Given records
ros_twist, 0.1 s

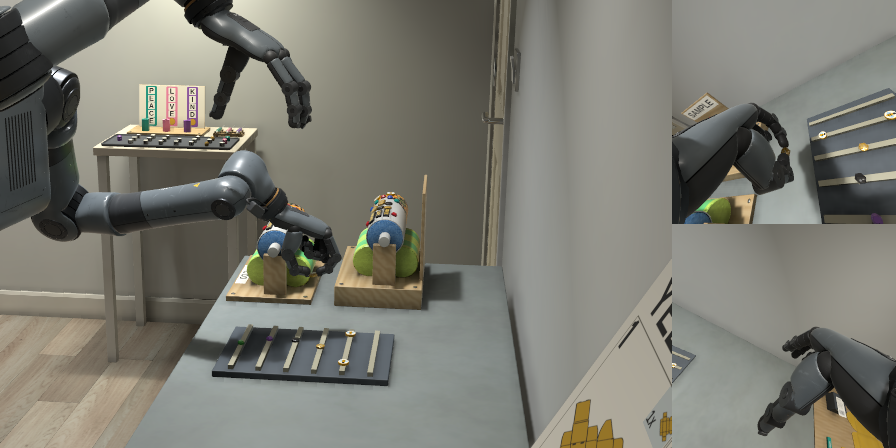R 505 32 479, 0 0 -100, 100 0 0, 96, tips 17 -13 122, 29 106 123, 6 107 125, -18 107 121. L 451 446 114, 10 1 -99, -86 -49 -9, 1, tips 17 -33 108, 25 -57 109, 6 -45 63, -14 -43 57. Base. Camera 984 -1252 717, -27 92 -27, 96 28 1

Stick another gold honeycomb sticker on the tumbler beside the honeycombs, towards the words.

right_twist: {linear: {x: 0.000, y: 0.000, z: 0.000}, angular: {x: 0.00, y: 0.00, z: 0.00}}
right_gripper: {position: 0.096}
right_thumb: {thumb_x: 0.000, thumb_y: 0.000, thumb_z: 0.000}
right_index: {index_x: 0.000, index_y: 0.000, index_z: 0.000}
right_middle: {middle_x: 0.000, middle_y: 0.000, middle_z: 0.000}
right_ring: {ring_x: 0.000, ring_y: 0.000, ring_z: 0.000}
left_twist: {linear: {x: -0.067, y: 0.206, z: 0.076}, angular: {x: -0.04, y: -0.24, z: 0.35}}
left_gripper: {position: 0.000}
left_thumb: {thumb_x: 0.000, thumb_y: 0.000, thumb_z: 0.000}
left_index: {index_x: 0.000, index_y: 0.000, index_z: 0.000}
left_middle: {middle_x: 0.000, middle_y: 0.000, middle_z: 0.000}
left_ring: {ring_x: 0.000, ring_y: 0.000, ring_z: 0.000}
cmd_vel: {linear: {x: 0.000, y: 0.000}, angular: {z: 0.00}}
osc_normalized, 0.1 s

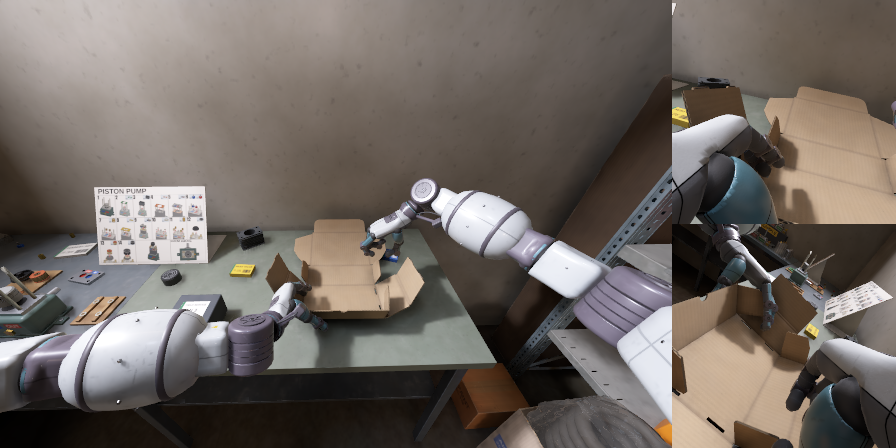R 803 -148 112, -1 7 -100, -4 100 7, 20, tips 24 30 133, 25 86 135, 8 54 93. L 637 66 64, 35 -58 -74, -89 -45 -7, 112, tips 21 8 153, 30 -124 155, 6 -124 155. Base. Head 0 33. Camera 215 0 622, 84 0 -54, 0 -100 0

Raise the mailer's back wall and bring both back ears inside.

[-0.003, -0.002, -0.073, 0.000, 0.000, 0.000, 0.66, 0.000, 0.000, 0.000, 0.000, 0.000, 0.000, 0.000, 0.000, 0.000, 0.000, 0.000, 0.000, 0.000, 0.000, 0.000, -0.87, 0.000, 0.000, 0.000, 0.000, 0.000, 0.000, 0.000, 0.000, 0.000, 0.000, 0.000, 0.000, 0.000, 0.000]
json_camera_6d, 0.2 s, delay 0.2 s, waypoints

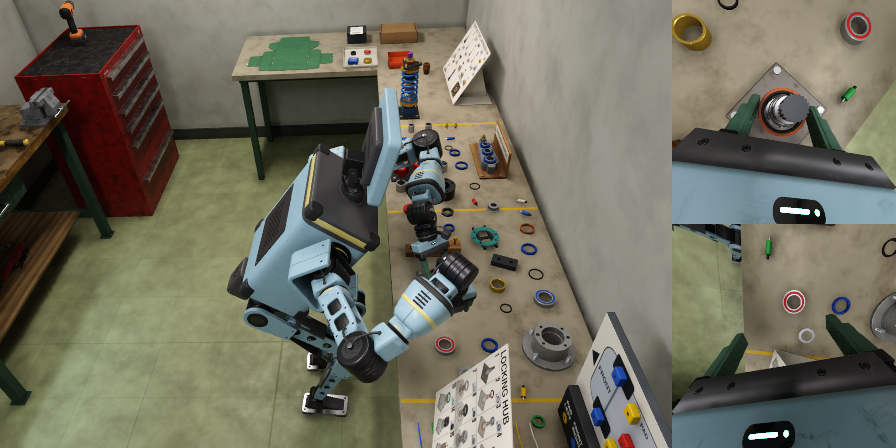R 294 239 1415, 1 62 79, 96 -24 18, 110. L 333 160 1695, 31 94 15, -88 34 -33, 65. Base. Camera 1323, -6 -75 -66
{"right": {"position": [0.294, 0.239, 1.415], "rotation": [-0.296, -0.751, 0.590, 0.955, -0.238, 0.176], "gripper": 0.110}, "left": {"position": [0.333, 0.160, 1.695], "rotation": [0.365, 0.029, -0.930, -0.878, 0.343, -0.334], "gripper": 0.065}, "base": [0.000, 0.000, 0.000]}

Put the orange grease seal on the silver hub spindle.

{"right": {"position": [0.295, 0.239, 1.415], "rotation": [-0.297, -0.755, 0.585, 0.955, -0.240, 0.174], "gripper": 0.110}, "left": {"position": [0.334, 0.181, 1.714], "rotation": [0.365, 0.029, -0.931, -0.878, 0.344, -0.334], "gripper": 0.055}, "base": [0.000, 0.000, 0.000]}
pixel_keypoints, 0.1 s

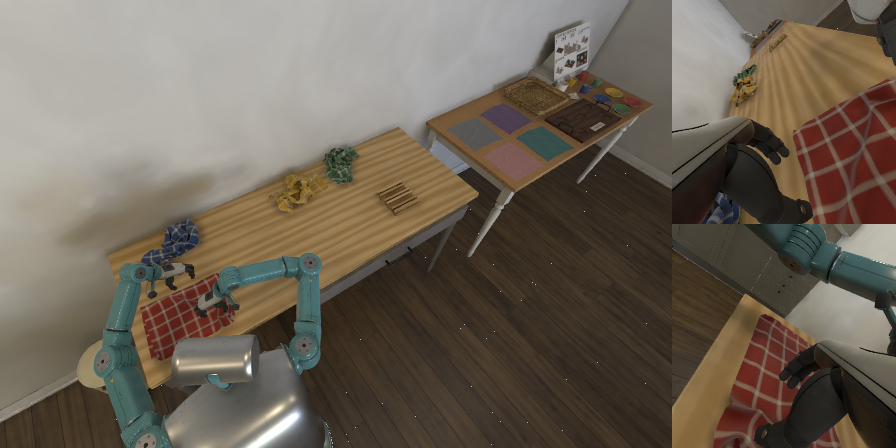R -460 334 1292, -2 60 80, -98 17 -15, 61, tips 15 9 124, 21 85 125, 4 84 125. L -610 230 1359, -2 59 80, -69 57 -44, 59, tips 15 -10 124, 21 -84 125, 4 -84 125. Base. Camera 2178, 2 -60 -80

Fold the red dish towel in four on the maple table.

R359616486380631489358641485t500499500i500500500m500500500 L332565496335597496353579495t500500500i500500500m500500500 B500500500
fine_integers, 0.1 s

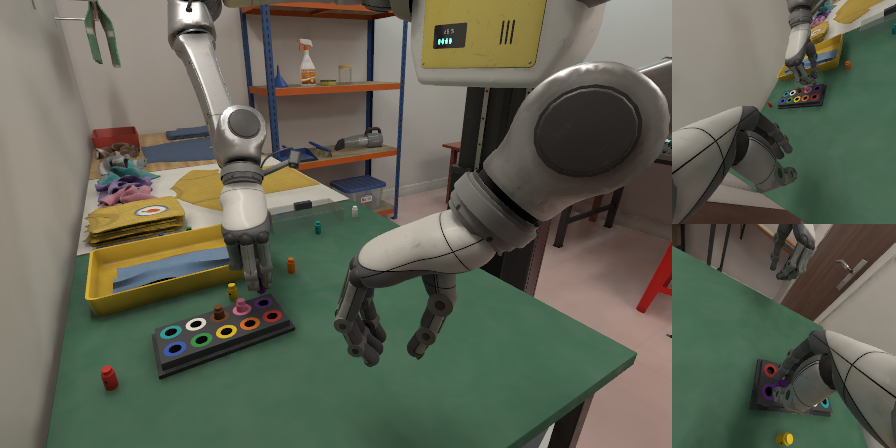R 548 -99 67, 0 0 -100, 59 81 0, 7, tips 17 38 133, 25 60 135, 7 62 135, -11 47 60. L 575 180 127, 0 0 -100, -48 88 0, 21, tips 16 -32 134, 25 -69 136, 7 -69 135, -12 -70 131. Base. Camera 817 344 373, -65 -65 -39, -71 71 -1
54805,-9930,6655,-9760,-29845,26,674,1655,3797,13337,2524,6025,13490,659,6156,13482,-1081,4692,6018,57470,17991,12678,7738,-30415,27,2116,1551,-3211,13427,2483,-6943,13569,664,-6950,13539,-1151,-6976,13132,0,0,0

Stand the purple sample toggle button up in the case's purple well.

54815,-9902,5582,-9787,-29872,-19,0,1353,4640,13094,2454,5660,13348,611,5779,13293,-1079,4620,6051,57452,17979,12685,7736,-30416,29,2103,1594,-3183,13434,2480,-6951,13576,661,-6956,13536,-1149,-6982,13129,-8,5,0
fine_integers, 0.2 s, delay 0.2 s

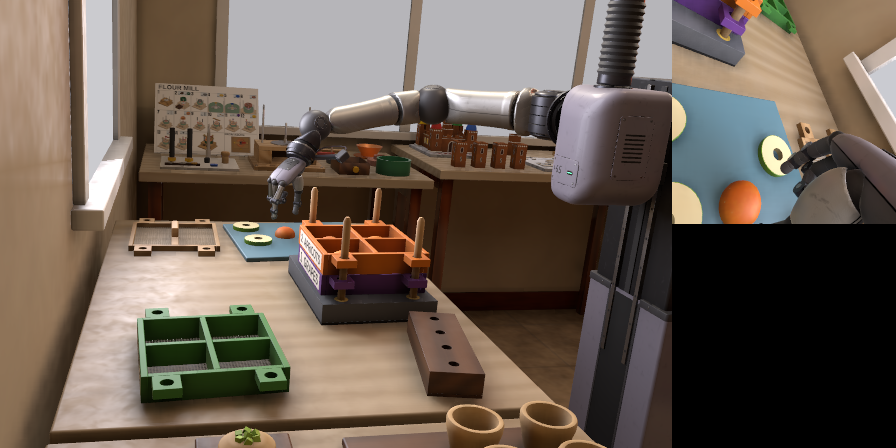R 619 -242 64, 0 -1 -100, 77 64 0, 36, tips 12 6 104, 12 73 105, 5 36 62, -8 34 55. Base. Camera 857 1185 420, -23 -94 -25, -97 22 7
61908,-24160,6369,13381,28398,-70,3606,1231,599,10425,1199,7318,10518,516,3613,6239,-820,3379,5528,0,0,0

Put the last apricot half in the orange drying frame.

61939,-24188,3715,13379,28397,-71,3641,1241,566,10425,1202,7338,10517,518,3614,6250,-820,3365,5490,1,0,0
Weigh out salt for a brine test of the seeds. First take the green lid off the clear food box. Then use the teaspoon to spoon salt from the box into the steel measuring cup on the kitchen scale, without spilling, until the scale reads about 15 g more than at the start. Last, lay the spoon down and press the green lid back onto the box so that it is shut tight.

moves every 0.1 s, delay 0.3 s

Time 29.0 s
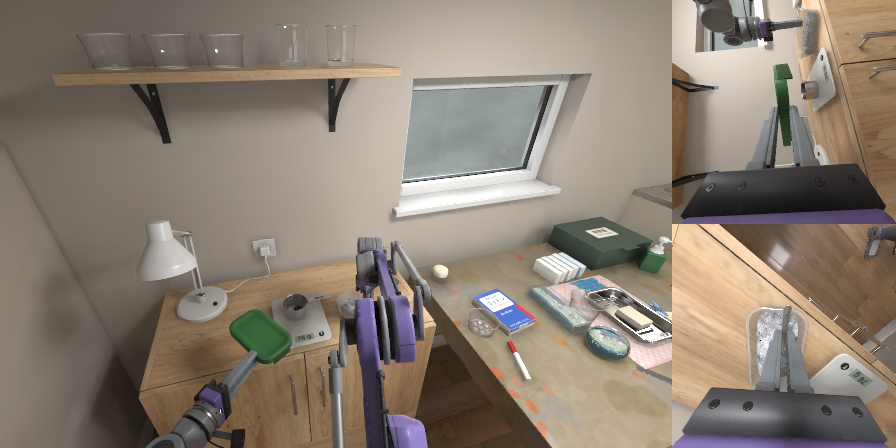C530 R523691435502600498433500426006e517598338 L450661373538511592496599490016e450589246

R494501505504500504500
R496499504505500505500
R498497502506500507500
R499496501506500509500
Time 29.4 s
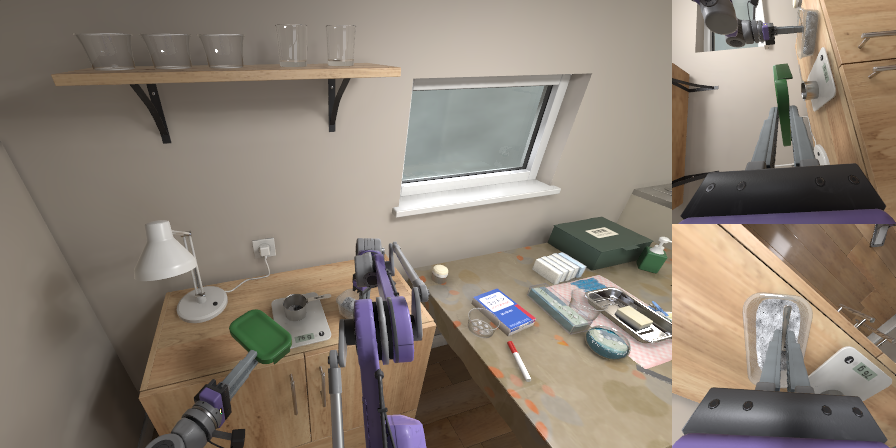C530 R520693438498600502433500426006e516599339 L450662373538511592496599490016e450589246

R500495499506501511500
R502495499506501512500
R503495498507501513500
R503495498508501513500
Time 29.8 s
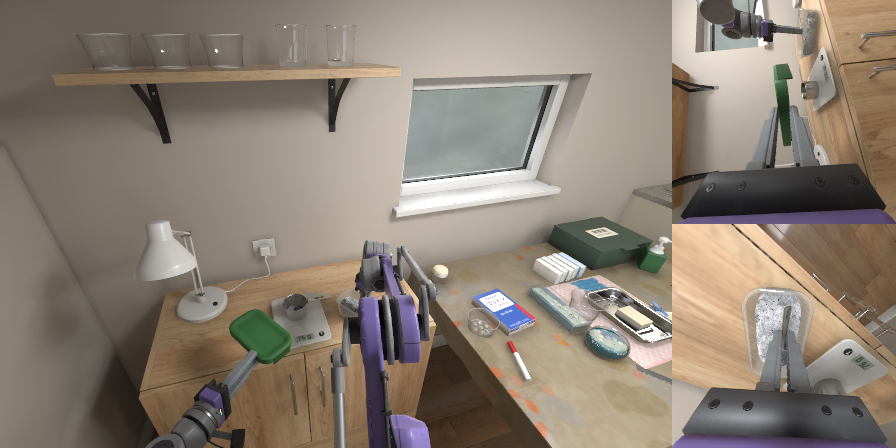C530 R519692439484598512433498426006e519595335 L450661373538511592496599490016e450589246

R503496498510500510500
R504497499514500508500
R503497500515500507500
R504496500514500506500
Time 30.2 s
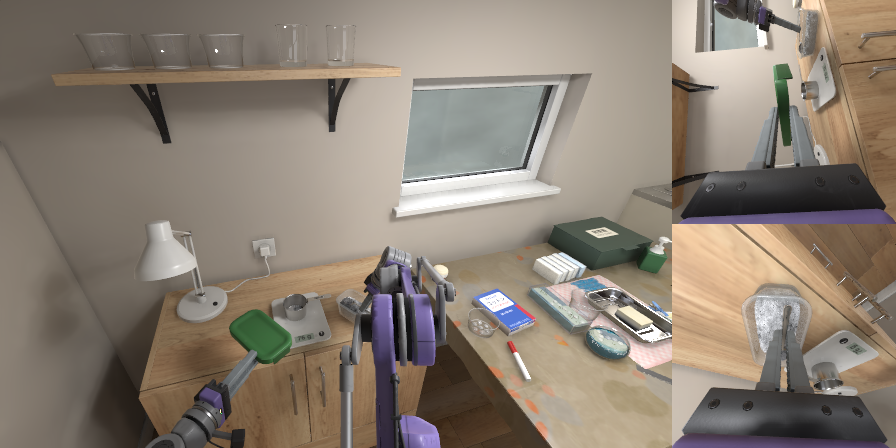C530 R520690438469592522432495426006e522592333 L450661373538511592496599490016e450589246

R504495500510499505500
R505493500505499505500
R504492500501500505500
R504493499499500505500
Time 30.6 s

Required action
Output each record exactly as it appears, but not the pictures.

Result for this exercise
ros_twist, 0.1 s

R 505 32 479, 0 0 -100, 100 0 0, 96, tips 17 -13 122, 29 106 123, 6 107 125, -18 107 121. L 451 446 114, 10 1 -99, -86 -49 -9, 1, tips 17 -33 108, 25 -57 109, 6 -45 63, -14 -43 57. Base. Camera 984 -1252 717, -27 92 -27, 96 28 1

Stick another gold honeycomb sticker on the tumbler beside the honeycombs, towards the words.

right_twist: {linear: {x: 0.000, y: 0.000, z: 0.000}, angular: {x: 0.00, y: 0.00, z: 0.00}}
right_gripper: {position: 0.096}
right_thumb: {thumb_x: 0.000, thumb_y: 0.000, thumb_z: 0.000}
right_index: {index_x: 0.000, index_y: 0.000, index_z: 0.000}
right_middle: {middle_x: 0.000, middle_y: 0.000, middle_z: 0.000}
right_ring: {ring_x: 0.000, ring_y: 0.000, ring_z: 0.000}
left_twist: {linear: {x: -0.067, y: 0.206, z: 0.076}, angular: {x: -0.04, y: -0.24, z: 0.35}}
left_gripper: {position: 0.000}
left_thumb: {thumb_x: 0.000, thumb_y: 0.000, thumb_z: 0.000}
left_index: {index_x: 0.000, index_y: 0.000, index_z: 0.000}
left_middle: {middle_x: 0.000, middle_y: 0.000, middle_z: 0.000}
left_ring: {ring_x: 0.000, ring_y: 0.000, ring_z: 0.000}
cmd_vel: {linear: {x: 0.000, y: 0.000}, angular: {z: 0.00}}
osc_normalized, 0.1 s

R 803 -148 112, -1 7 -100, -4 100 7, 20, tips 24 30 133, 25 86 135, 8 54 93. L 637 66 64, 35 -58 -74, -89 -45 -7, 112, tips 21 8 153, 30 -124 155, 6 -124 155. Base. Head 0 33. Camera 215 0 622, 84 0 -54, 0 -100 0

Raise the mailer's back wall and bring both back ears inside.

[-0.003, -0.002, -0.073, 0.000, 0.000, 0.000, 0.66, 0.000, 0.000, 0.000, 0.000, 0.000, 0.000, 0.000, 0.000, 0.000, 0.000, 0.000, 0.000, 0.000, 0.000, 0.000, -0.87, 0.000, 0.000, 0.000, 0.000, 0.000, 0.000, 0.000, 0.000, 0.000, 0.000, 0.000, 0.000, 0.000, 0.000]
json_camera_6d, 0.2 s, delay 0.2 s, waypoints

R 294 239 1415, 1 62 79, 96 -24 18, 110. L 333 160 1695, 31 94 15, -88 34 -33, 65. Base. Camera 1323, -6 -75 -66
{"right": {"position": [0.294, 0.239, 1.415], "rotation": [-0.296, -0.751, 0.590, 0.955, -0.238, 0.176], "gripper": 0.110}, "left": {"position": [0.333, 0.160, 1.695], "rotation": [0.365, 0.029, -0.930, -0.878, 0.343, -0.334], "gripper": 0.065}, "base": [0.000, 0.000, 0.000]}

Put the orange grease seal on the silver hub spindle.

{"right": {"position": [0.295, 0.239, 1.415], "rotation": [-0.297, -0.755, 0.585, 0.955, -0.240, 0.174], "gripper": 0.110}, "left": {"position": [0.334, 0.181, 1.714], "rotation": [0.365, 0.029, -0.931, -0.878, 0.344, -0.334], "gripper": 0.055}, "base": [0.000, 0.000, 0.000]}
pixel_keypoints, 0.1 s

R -460 334 1292, -2 60 80, -98 17 -15, 61, tips 15 9 124, 21 85 125, 4 84 125. L -610 230 1359, -2 59 80, -69 57 -44, 59, tips 15 -10 124, 21 -84 125, 4 -84 125. Base. Camera 2178, 2 -60 -80

Fold the red dish towel in four on the maple table.

R359616486380631489358641485t500499500i500500500m500500500 L332565496335597496353579495t500500500i500500500m500500500 B500500500
fine_integers, 0.1 s

R 548 -99 67, 0 0 -100, 59 81 0, 7, tips 17 38 133, 25 60 135, 7 62 135, -11 47 60. L 575 180 127, 0 0 -100, -48 88 0, 21, tips 16 -32 134, 25 -69 136, 7 -69 135, -12 -70 131. Base. Camera 817 344 373, -65 -65 -39, -71 71 -1
54805,-9930,6655,-9760,-29845,26,674,1655,3797,13337,2524,6025,13490,659,6156,13482,-1081,4692,6018,57470,17991,12678,7738,-30415,27,2116,1551,-3211,13427,2483,-6943,13569,664,-6950,13539,-1151,-6976,13132,0,0,0

Stand the purple sample toggle button up in the case's purple well.

54815,-9902,5582,-9787,-29872,-19,0,1353,4640,13094,2454,5660,13348,611,5779,13293,-1079,4620,6051,57452,17979,12685,7736,-30416,29,2103,1594,-3183,13434,2480,-6951,13576,661,-6956,13536,-1149,-6982,13129,-8,5,0
fine_integers, 0.2 s, delay 0.2 s

R 619 -242 64, 0 -1 -100, 77 64 0, 36, tips 12 6 104, 12 73 105, 5 36 62, -8 34 55. Base. Camera 857 1185 420, -23 -94 -25, -97 22 7
61908,-24160,6369,13381,28398,-70,3606,1231,599,10425,1199,7318,10518,516,3613,6239,-820,3379,5528,0,0,0

Put the last apricot half in the orange drying frame.

61939,-24188,3715,13379,28397,-71,3641,1241,566,10425,1202,7338,10517,518,3614,6250,-820,3365,5490,1,0,0
Weigh out salt for a brine test of the seeds. First take the green lid off the clear food box. Then use the teaspoon to spoon salt from the box into the steel measuring cup on the kitchen scale, without spilling, until the scale reads about 15 g more than at the start. Last, lay the spoon down and press the green lid back onto the box so that it is shut tight.

moves every 0.1 s, delay 0.3 s

Time 29.0 s
C530 R523691435502600498433500426006e517598338 L450661373538511592496599490016e450589246

R494501505504500504500
R496499504505500505500
R498497502506500507500
R499496501506500509500
Time 29.4 s
C530 R520693438498600502433500426006e516599339 L450662373538511592496599490016e450589246

R500495499506501511500
R502495499506501512500
R503495498507501513500
R503495498508501513500
Time 29.8 s
C530 R519692439484598512433498426006e519595335 L450661373538511592496599490016e450589246

R503496498510500510500
R504497499514500508500
R503497500515500507500
R504496500514500506500
Time 30.2 s
C530 R520690438469592522432495426006e522592333 L450661373538511592496599490016e450589246

R504495500510499505500
R505493500505499505500
R504492500501500505500
R504493499499500505500
Time 30.6 s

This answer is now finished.